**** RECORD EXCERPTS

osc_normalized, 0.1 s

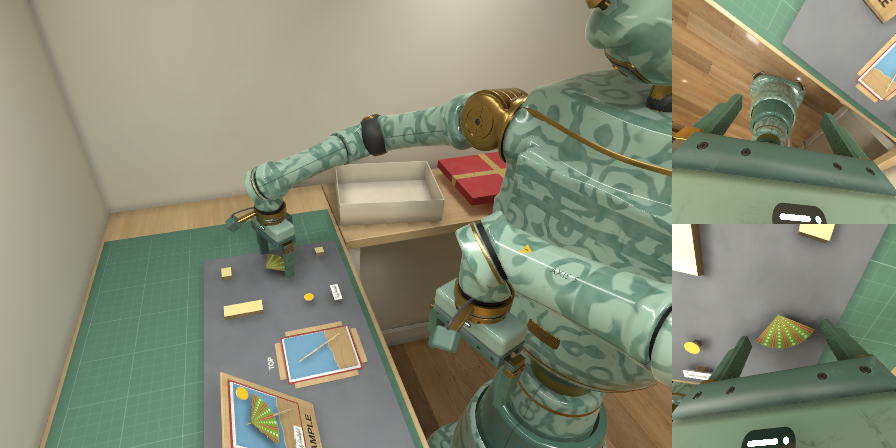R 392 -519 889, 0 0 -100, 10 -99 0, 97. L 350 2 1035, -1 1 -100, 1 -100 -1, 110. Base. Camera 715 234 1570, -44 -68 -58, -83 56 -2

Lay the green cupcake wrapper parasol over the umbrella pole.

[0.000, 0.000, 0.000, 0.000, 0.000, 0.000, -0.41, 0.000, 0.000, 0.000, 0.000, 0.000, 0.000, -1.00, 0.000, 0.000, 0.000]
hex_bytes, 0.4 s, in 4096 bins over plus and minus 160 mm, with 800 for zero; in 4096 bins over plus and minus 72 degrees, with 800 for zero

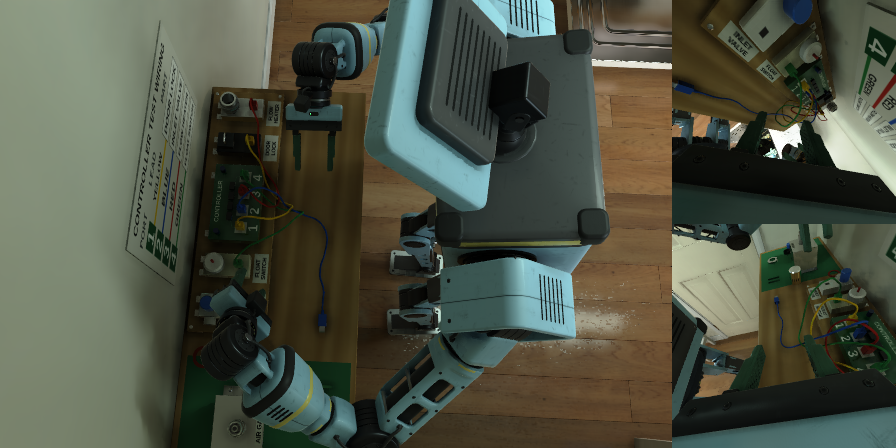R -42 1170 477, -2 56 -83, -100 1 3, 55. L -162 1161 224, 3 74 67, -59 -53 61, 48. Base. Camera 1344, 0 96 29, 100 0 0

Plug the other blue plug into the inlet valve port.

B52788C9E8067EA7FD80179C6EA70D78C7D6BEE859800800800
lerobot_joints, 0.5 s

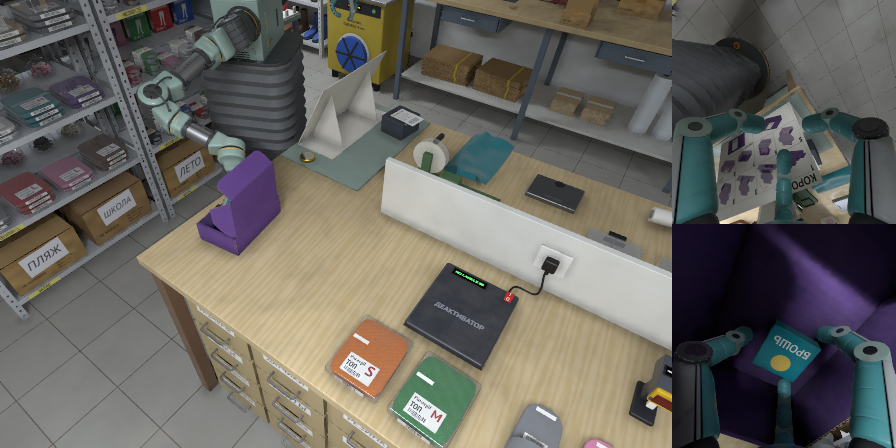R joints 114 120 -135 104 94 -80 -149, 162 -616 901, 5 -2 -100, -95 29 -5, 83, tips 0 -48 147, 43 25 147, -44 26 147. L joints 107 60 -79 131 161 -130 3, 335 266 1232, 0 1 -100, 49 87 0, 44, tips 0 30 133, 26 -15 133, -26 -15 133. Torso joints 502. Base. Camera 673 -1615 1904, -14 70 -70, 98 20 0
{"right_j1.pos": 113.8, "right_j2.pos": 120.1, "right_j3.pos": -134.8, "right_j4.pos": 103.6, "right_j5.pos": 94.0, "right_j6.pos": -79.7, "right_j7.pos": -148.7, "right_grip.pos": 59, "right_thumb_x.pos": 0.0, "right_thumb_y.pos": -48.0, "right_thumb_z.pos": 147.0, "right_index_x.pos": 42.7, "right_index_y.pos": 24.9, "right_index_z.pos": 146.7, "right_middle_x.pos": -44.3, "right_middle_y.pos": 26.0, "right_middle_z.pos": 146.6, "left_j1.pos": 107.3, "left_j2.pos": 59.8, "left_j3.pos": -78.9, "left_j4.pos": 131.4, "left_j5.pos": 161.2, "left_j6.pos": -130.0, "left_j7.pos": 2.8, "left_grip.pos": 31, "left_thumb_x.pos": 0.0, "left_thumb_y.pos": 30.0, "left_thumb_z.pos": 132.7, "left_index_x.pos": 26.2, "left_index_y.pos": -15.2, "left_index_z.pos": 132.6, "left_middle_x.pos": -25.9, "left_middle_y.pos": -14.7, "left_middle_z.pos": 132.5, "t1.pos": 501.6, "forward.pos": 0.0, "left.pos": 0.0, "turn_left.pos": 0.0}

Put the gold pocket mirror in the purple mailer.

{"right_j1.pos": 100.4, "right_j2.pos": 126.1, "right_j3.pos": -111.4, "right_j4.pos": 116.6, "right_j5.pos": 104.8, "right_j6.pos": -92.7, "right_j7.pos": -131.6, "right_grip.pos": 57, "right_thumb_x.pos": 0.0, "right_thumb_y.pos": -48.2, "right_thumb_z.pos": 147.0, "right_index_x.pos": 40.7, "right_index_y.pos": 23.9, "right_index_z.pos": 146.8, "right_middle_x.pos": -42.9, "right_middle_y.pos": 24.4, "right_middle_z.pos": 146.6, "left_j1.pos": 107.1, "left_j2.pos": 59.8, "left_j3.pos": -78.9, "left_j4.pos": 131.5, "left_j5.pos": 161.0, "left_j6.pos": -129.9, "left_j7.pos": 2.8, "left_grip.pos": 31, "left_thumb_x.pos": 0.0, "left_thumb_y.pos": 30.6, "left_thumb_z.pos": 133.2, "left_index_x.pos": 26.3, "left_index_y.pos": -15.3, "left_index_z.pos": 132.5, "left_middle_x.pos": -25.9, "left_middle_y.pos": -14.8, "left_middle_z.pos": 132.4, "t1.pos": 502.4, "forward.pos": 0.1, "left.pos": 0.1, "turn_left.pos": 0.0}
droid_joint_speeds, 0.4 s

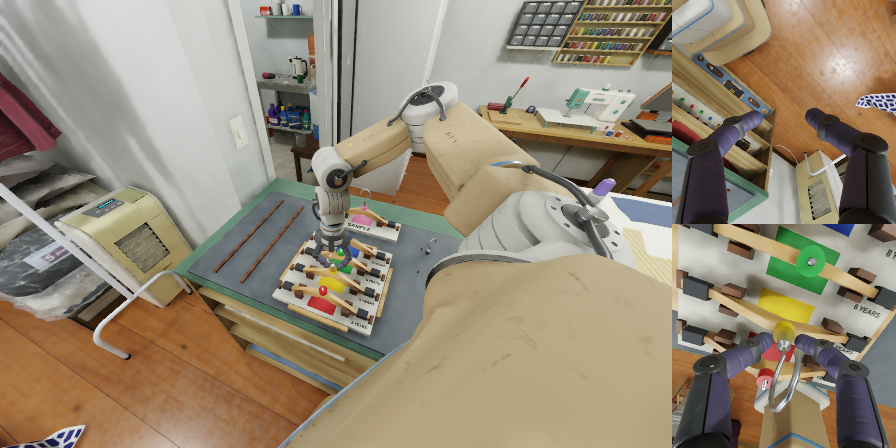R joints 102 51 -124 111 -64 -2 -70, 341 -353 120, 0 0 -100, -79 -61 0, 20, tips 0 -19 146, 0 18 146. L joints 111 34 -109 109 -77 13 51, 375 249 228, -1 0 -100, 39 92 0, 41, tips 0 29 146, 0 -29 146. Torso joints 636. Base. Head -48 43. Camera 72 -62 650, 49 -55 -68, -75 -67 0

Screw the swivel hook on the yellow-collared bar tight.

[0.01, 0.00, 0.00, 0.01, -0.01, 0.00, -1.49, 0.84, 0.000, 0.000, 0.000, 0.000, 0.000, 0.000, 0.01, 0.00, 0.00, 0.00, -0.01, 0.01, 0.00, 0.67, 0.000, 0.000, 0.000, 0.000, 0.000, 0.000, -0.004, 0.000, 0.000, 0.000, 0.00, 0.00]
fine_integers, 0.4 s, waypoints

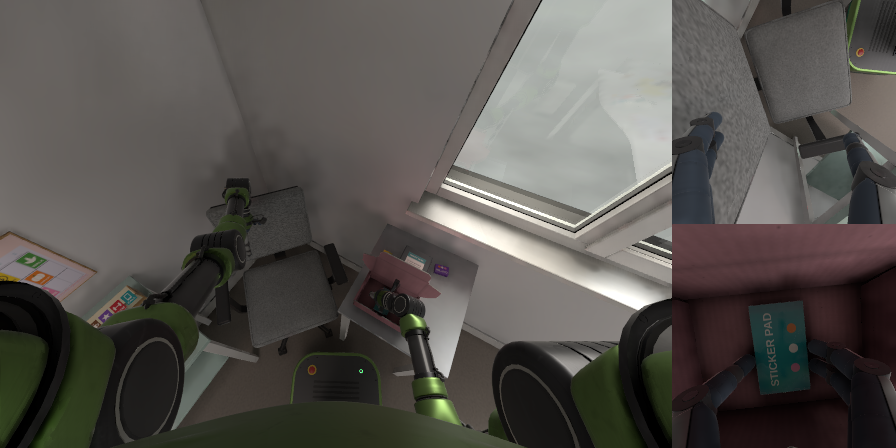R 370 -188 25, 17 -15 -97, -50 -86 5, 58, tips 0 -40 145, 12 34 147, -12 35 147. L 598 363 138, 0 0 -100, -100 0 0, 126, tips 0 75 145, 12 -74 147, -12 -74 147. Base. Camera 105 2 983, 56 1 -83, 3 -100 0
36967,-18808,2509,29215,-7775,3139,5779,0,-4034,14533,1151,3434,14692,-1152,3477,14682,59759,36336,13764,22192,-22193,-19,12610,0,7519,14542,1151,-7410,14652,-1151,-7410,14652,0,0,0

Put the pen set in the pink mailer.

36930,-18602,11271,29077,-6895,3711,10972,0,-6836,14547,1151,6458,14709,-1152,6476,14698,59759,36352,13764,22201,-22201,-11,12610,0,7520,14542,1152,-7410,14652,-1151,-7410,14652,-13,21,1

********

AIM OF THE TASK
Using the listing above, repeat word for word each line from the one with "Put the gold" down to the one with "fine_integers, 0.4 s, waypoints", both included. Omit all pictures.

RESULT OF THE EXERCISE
Put the gold pocket mirror in the purple mailer.

{"right_j1.pos": 100.4, "right_j2.pos": 126.1, "right_j3.pos": -111.4, "right_j4.pos": 116.6, "right_j5.pos": 104.8, "right_j6.pos": -92.7, "right_j7.pos": -131.6, "right_grip.pos": 57, "right_thumb_x.pos": 0.0, "right_thumb_y.pos": -48.2, "right_thumb_z.pos": 147.0, "right_index_x.pos": 40.7, "right_index_y.pos": 23.9, "right_index_z.pos": 146.8, "right_middle_x.pos": -42.9, "right_middle_y.pos": 24.4, "right_middle_z.pos": 146.6, "left_j1.pos": 107.1, "left_j2.pos": 59.8, "left_j3.pos": -78.9, "left_j4.pos": 131.5, "left_j5.pos": 161.0, "left_j6.pos": -129.9, "left_j7.pos": 2.8, "left_grip.pos": 31, "left_thumb_x.pos": 0.0, "left_thumb_y.pos": 30.6, "left_thumb_z.pos": 133.2, "left_index_x.pos": 26.3, "left_index_y.pos": -15.3, "left_index_z.pos": 132.5, "left_middle_x.pos": -25.9, "left_middle_y.pos": -14.8, "left_middle_z.pos": 132.4, "t1.pos": 502.4, "forward.pos": 0.1, "left.pos": 0.1, "turn_left.pos": 0.0}
droid_joint_speeds, 0.4 s

R joints 102 51 -124 111 -64 -2 -70, 341 -353 120, 0 0 -100, -79 -61 0, 20, tips 0 -19 146, 0 18 146. L joints 111 34 -109 109 -77 13 51, 375 249 228, -1 0 -100, 39 92 0, 41, tips 0 29 146, 0 -29 146. Torso joints 636. Base. Head -48 43. Camera 72 -62 650, 49 -55 -68, -75 -67 0

Screw the swivel hook on the yellow-collared bar tight.

[0.01, 0.00, 0.00, 0.01, -0.01, 0.00, -1.49, 0.84, 0.000, 0.000, 0.000, 0.000, 0.000, 0.000, 0.01, 0.00, 0.00, 0.00, -0.01, 0.01, 0.00, 0.67, 0.000, 0.000, 0.000, 0.000, 0.000, 0.000, -0.004, 0.000, 0.000, 0.000, 0.00, 0.00]
fine_integers, 0.4 s, waypoints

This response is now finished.